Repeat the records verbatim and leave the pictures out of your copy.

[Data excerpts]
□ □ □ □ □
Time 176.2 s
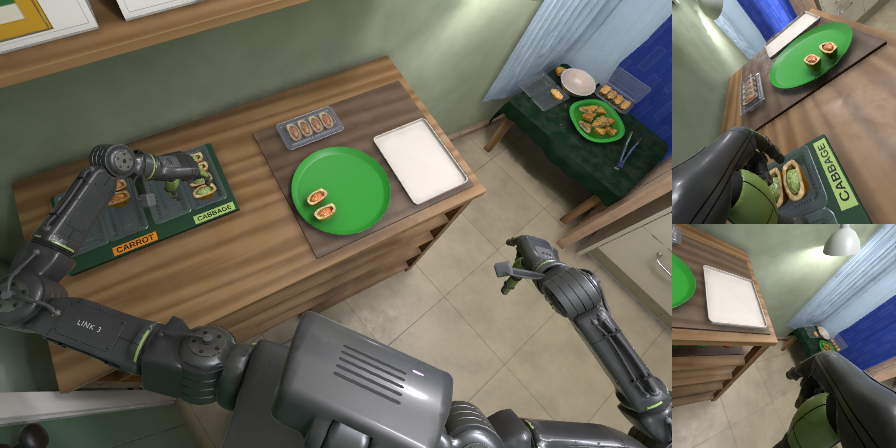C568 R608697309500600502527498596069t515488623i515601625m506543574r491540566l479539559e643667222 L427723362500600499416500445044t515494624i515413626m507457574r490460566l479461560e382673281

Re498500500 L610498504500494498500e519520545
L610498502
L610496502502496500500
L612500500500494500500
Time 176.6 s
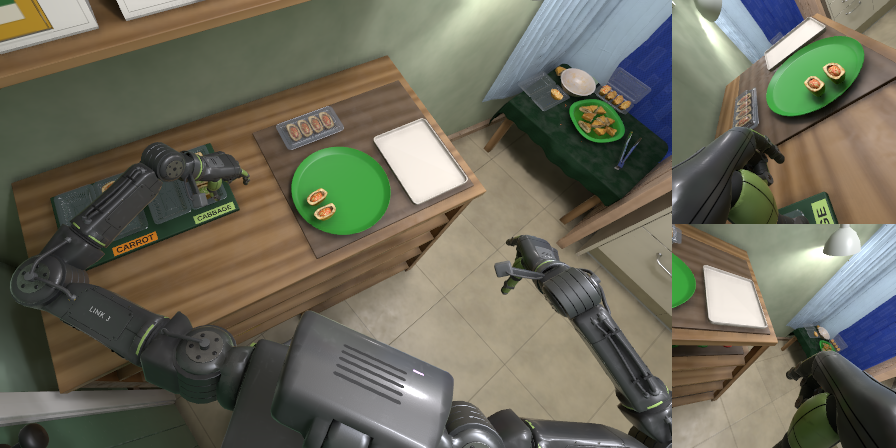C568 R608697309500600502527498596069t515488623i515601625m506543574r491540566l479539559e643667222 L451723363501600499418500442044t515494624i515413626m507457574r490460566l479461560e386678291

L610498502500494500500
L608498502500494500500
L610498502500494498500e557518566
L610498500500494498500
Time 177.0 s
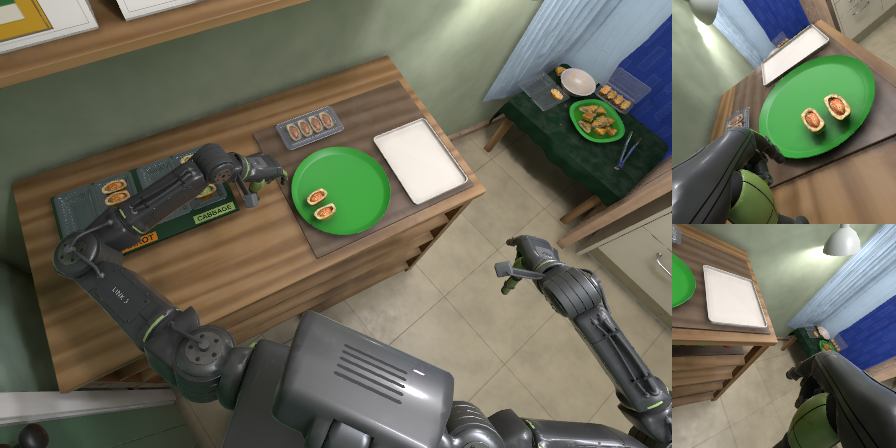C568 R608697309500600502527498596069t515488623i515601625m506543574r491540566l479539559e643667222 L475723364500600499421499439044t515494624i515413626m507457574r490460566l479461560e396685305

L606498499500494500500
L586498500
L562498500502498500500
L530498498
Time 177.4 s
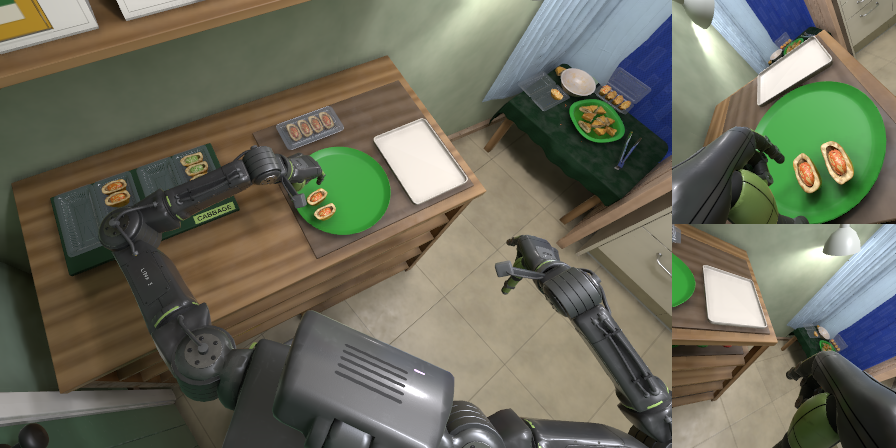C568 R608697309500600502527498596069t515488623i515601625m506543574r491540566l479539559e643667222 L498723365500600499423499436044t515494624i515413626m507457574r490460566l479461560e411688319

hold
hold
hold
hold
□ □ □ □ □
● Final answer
Time 176.2 s
C568 R608697309500600502527498596069t515488623i515601625m506543574r491540566l479539559e643667222 L427723362500600499416500445044t515494624i515413626m507457574r490460566l479461560e382673281

Re498500500 L610498504500494498500e519520545
L610498502
L610496502502496500500
L612500500500494500500
Time 176.6 s
C568 R608697309500600502527498596069t515488623i515601625m506543574r491540566l479539559e643667222 L451723363501600499418500442044t515494624i515413626m507457574r490460566l479461560e386678291

L610498502500494500500
L608498502500494500500
L610498502500494498500e557518566
L610498500500494498500
Time 177.0 s
C568 R608697309500600502527498596069t515488623i515601625m506543574r491540566l479539559e643667222 L475723364500600499421499439044t515494624i515413626m507457574r490460566l479461560e396685305

L606498499500494500500
L586498500
L562498500502498500500
L530498498
Time 177.4 s
C568 R608697309500600502527498596069t515488623i515601625m506543574r491540566l479539559e643667222 L498723365500600499423499436044t515494624i515413626m507457574r490460566l479461560e411688319

hold
hold
hold
hold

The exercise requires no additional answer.